Diedre waited a half hour past the first snore, then made her brief, hushed preparations. She let herself out the back door, guiding its latch to a silent docking, and passed into a mellow summer night alive with the sound of crickets. The streetlight at the corner was still burned out, leaving the moonless sky nearly black. Across the street from her house was an alley which fed almost immediately into a smaller path running between the houses.
Eunice's gate slid open soundlessly, no doubt oiled by her dutiful son. Deidre went up to the back door and let herself in with the spare key from Alan's ring. Inside, she pulled off her sandals and padded barefoot through the house: large kitchen first, then the dining room. By memory she carefully navigated the too familiar surroundings--the site of many dinners where she'd sat, often without speaking a word the entire evening.
A staircase led up to the private quarters, where she had never been. Her hand found the bannister just as she heard a snore--the mother's a softer version of the son's.
Diedre followed the sound to the bedroom. She heard the old woman sleeping in the near darkness. Waiting a few moments, she allowed the dim forms to take shape in her vision. Then, slowly, she walked around the bed to pick up a spare pillow. Her hand on the bed to guide her, she made her way back around to her mother-in-law.
She gathered resolve for a moment, then plunged the pillow onto Eunice's face.
Diedre felt all of the struggling woman's emotions; surprise, then anger, then panic, and finally surrender. It was several minutes after the old lady stopped moving before Diedre relented. She had to be sure. She couldn't start over.
Afterwards, she found the linen closet and put fresh pillowcases on the pillow she used and the one Eunice was laying on. She left her mother-in-law positioned as she had found her, in peaceful repose.

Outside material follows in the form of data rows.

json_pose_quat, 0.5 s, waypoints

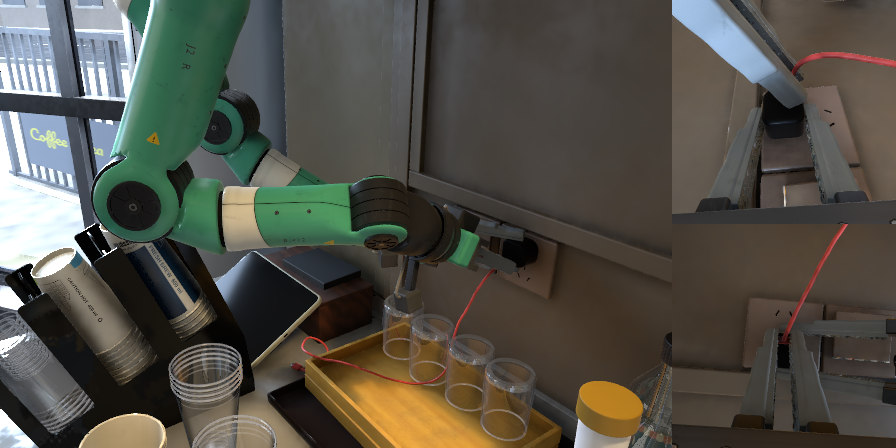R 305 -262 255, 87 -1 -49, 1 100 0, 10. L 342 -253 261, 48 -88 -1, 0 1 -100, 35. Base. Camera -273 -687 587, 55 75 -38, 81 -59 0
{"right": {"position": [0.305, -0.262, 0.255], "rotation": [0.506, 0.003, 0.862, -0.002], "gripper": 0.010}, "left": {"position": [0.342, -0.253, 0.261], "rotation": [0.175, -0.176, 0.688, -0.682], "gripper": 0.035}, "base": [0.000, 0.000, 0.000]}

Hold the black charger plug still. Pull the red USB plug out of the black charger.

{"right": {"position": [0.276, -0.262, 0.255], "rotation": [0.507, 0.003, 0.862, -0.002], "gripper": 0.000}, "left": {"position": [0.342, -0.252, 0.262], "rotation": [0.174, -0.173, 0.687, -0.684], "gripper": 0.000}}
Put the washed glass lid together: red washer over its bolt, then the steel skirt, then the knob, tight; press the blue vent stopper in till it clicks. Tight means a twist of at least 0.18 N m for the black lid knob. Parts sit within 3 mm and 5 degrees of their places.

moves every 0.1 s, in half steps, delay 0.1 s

With a small towel from the linen closet, she wiped down the few things she'd touched on her way upstairs. By the back door, she slipped her sandals back on, wiped the doorknob inside and out, did the same at the gate, and then quietly made her way home and to bed.

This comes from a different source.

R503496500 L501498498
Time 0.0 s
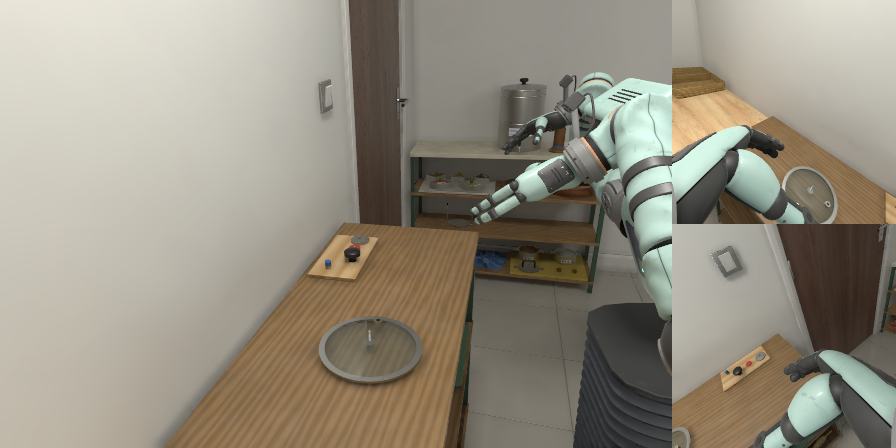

After not getting his good morning call or his midmorning check-in at work, Alan went straight to mother's at lunch and discovered the body. He took it very hard, of course, blubbering night and day for weeks. Diedre convincingly played the role of daughter-in-law in mourning, agreeing with her husband that it was a terrible surprise, and that Eunice had seemed reasonably fit for a seventy-year-old woman. But, she would remind him, you just never know.